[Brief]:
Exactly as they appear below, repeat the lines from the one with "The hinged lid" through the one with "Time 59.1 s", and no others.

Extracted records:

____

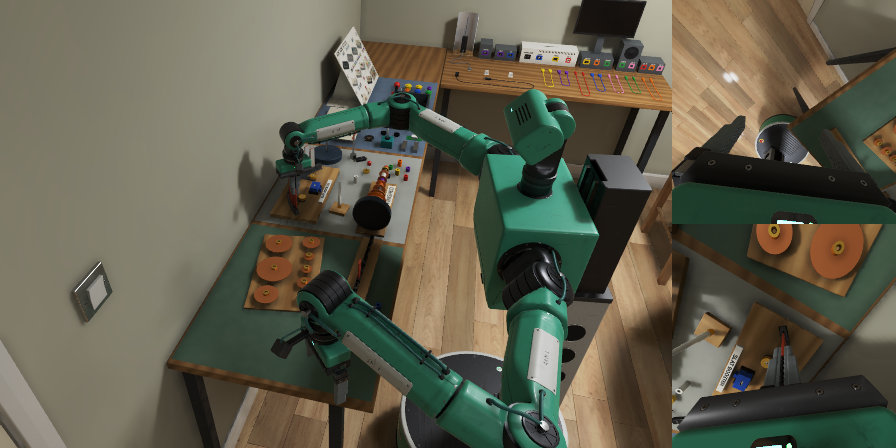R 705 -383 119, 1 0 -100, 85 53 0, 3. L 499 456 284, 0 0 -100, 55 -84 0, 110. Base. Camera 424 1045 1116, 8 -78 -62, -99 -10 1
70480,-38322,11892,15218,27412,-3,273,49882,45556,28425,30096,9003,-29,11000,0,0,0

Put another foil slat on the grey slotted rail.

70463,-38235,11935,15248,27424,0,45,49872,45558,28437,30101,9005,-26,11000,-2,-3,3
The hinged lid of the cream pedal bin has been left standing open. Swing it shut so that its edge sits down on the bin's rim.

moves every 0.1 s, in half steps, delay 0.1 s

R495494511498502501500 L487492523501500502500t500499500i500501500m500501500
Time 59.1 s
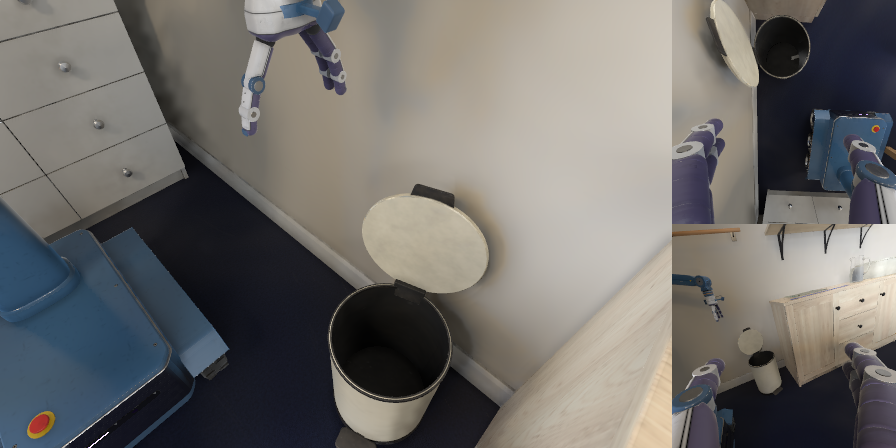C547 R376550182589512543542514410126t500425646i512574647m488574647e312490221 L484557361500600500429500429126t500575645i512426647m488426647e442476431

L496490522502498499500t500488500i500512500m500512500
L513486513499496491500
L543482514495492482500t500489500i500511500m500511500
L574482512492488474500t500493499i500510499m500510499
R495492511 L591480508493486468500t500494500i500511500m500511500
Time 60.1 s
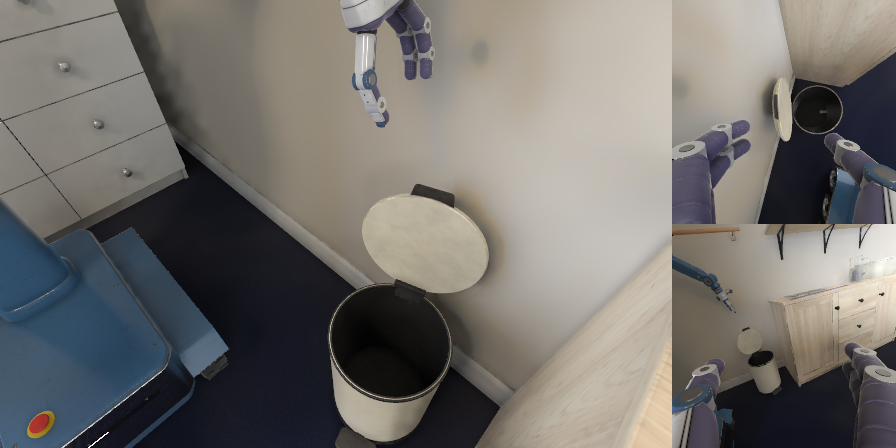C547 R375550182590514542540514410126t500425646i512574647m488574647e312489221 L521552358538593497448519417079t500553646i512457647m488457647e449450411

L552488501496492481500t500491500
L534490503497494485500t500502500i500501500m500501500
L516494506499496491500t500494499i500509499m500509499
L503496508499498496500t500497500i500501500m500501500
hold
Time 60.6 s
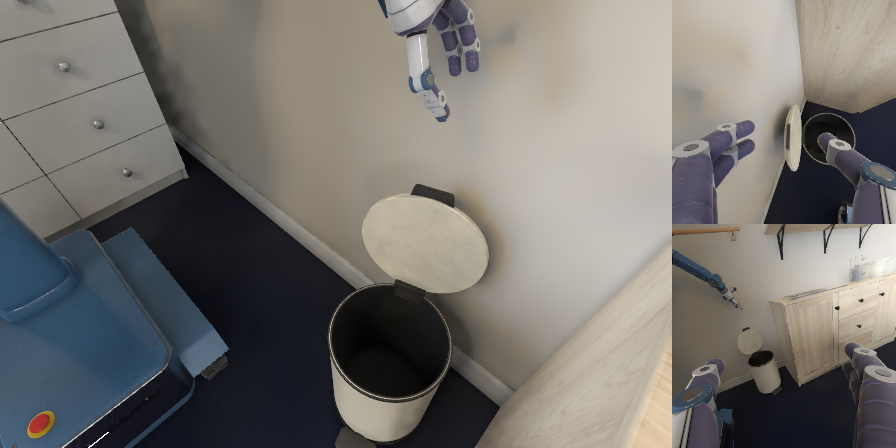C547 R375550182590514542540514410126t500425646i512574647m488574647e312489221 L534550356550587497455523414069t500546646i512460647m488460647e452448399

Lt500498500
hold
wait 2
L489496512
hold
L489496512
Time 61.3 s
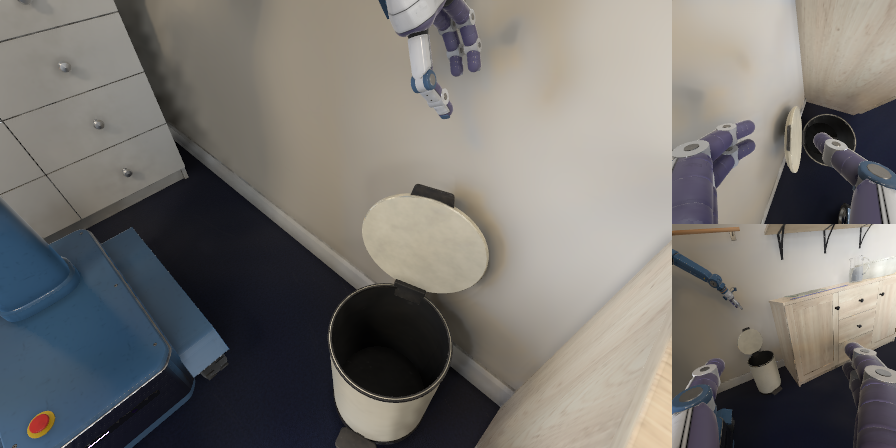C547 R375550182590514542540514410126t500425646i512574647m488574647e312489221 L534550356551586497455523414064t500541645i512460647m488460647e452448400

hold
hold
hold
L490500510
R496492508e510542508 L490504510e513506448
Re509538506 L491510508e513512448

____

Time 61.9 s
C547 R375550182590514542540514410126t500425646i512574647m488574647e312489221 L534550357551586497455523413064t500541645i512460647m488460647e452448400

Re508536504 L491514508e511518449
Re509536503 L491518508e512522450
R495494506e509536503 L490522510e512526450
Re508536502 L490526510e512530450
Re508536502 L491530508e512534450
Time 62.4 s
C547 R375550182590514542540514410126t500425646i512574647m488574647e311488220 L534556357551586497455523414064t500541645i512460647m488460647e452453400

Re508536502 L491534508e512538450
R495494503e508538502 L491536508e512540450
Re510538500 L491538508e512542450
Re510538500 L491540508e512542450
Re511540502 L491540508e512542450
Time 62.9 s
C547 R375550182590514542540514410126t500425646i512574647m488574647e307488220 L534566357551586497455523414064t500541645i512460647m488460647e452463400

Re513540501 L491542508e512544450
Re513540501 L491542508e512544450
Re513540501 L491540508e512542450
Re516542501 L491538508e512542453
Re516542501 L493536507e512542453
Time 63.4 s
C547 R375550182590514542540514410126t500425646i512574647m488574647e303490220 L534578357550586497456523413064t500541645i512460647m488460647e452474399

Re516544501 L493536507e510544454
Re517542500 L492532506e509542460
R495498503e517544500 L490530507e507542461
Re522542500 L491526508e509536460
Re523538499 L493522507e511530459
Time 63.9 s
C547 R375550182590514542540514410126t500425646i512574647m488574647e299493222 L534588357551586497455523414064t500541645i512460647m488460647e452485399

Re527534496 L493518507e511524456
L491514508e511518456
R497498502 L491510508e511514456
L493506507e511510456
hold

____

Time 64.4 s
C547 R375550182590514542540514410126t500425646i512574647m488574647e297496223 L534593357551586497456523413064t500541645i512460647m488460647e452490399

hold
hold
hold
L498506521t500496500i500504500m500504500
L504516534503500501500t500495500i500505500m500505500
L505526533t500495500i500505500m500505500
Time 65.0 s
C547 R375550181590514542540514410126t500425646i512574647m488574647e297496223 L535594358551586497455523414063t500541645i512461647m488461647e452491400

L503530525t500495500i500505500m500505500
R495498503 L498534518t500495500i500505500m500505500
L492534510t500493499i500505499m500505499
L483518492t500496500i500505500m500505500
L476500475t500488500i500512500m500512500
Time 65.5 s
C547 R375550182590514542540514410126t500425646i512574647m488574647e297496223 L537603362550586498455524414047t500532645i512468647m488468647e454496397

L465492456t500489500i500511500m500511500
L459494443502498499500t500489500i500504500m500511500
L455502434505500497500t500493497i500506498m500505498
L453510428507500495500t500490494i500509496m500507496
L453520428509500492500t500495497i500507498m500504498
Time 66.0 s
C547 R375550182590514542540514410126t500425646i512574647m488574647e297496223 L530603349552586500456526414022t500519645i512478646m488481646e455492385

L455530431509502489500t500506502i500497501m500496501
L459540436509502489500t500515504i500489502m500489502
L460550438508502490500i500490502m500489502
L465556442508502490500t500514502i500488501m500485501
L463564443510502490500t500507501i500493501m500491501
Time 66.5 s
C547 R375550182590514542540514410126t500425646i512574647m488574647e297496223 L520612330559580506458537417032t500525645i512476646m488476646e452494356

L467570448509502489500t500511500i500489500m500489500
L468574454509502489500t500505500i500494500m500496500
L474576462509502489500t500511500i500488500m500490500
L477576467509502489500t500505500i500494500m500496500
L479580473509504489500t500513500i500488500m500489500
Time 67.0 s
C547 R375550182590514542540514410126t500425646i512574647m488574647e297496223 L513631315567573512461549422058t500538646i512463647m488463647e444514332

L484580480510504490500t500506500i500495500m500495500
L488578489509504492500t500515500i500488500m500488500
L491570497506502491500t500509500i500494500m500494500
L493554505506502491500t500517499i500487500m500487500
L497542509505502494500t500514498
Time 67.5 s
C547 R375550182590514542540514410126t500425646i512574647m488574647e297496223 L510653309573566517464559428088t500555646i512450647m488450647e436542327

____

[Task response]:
The hinged lid of the cream pedal bin has been left standing open. Swing it shut so that its edge sits down on the bin's rim.

moves every 0.1 s, in half steps, delay 0.1 s

R495494511498502501500 L487492523501500502500t500499500i500501500m500501500
Time 59.1 s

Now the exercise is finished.